I was driving. And we went, and got there. We was a bit late because there, I didn't know exactly where this pub was. But we had a good time, we had our meal, and things like that. But I can't tell you what happened afterwards. I can't tell you, I can't tell you if I saw a doctor. I got lumps taken out of my hands, I know that, where they was taking blood tests out of me. And I was laid in a bed, but I wasn't there as long as I thought I was, I was there. I was there - I felt as if I'd been there ages. I didn't even know my name. I just, it just was, everything had gone. But you see, and then of course I, I come back with the world, with the world of pretend again. I, get out of it that way, you know. I mean, if they'd have said, 'What's happened to you?' I could have told them what, what's happened to me. But how I got it, or what happened to me, put it that way, I don't know.

You talked a bit about feeling that, that the condition has affected your ability to remember things [Oh] and to find words. Just tell me a bit about how you noticed that happening.

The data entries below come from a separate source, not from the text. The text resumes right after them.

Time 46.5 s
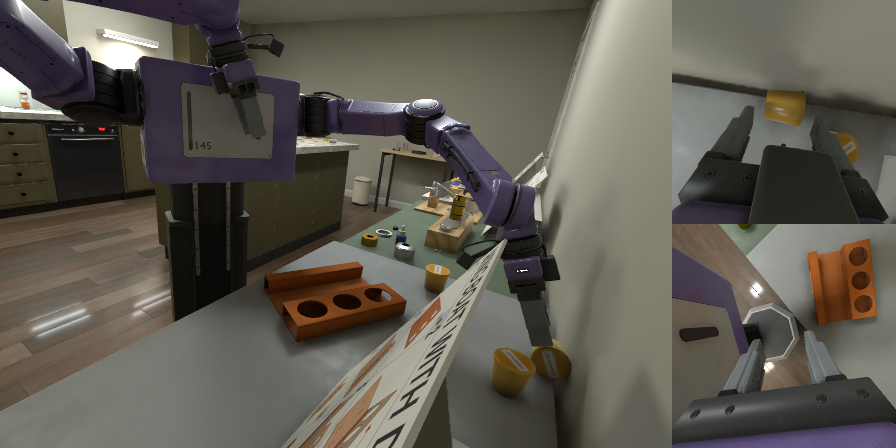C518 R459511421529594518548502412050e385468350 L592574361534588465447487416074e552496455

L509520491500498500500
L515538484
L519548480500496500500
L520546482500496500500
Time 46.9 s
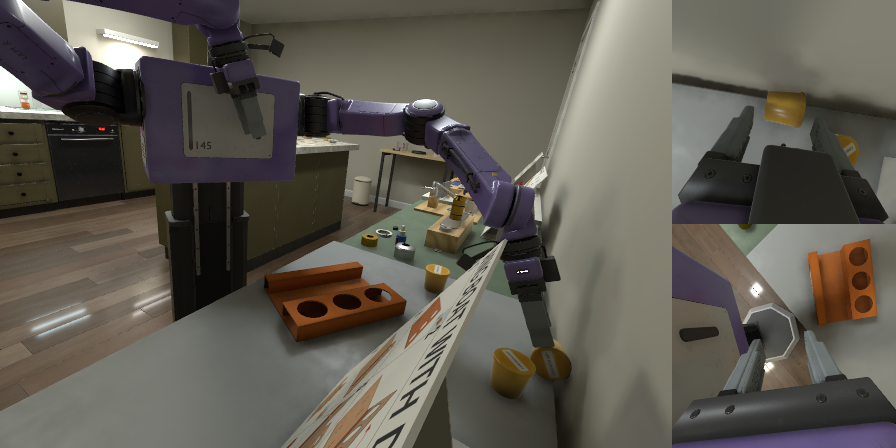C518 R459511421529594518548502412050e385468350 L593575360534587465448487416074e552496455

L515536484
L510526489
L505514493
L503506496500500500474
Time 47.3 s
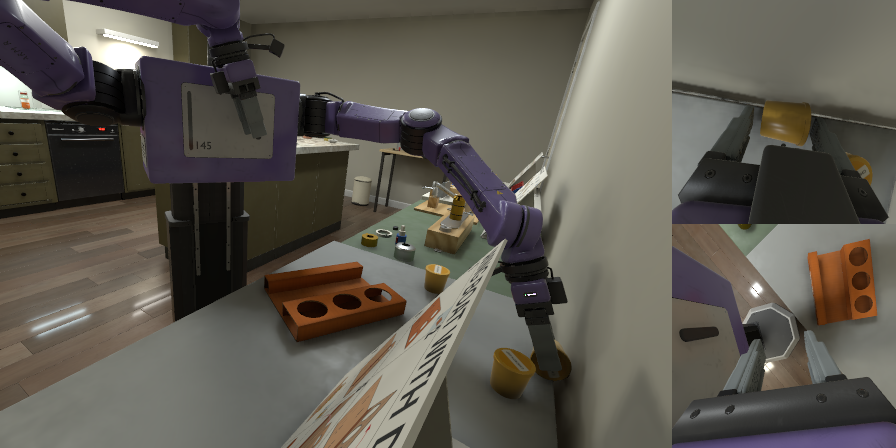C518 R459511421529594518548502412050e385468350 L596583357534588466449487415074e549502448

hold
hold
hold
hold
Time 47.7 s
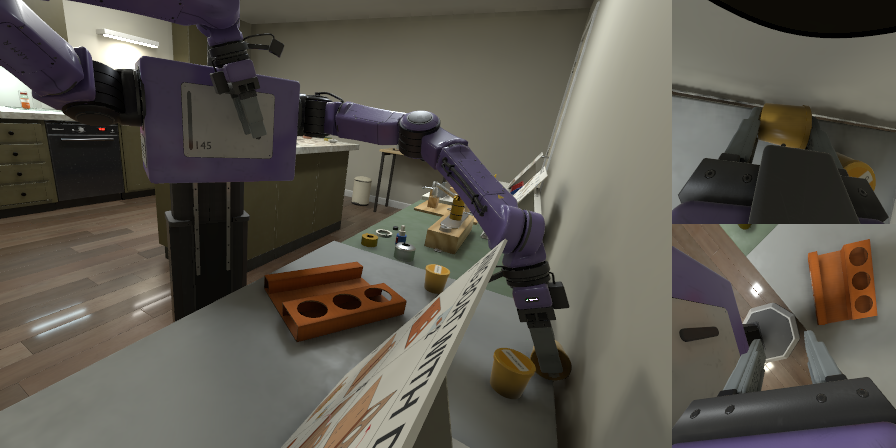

Terrible, it's absolutely terrible, the words that you can't find. Always reminds me of Ronnie Barker and his 'worms' [laughs], you know. It's a relief, you know, you can look at something and, and think that somebody else has got the same thing. But, I mean they haven't, but this is just all part of the, the game really.

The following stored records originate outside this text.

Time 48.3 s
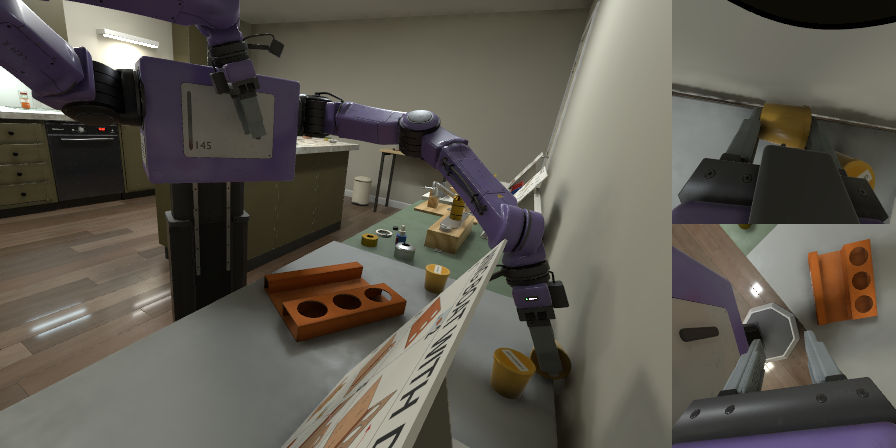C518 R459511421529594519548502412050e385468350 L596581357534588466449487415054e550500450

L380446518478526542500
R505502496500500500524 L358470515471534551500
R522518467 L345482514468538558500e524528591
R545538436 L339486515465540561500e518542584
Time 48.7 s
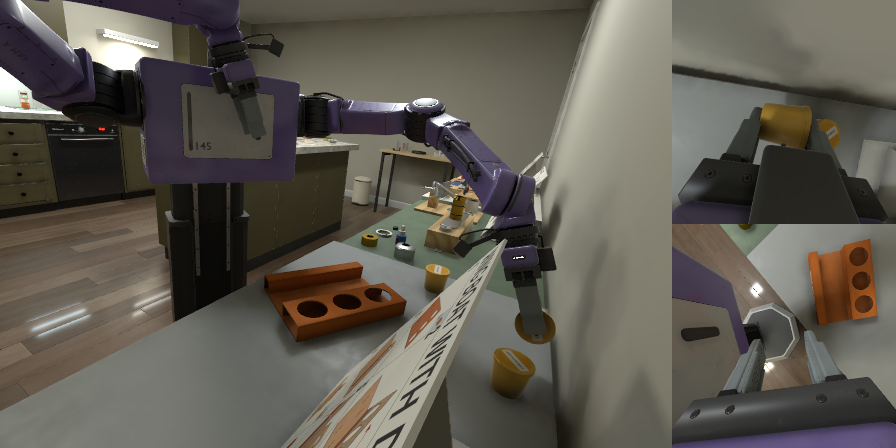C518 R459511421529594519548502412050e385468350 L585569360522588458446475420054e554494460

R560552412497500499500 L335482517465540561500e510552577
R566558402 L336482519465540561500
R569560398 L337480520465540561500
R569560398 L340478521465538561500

When did you first think it was affecting your memory?

Oh, about a year ago, eighteen months ago, maybe.

What, what made you first become aware of it?

I can't read.

What, when you pick up a book you can't?

Yeah, I can't concentrate on it. Yes. And that's what causes - again, it causes panic. Because you, because that, that's a substance that you can look at. You know you should be able to do this, or you know you should be able to do that. There is no way that you shouldn't be able to, at my age, pick up a book and read it. But I don't, don't read at all now.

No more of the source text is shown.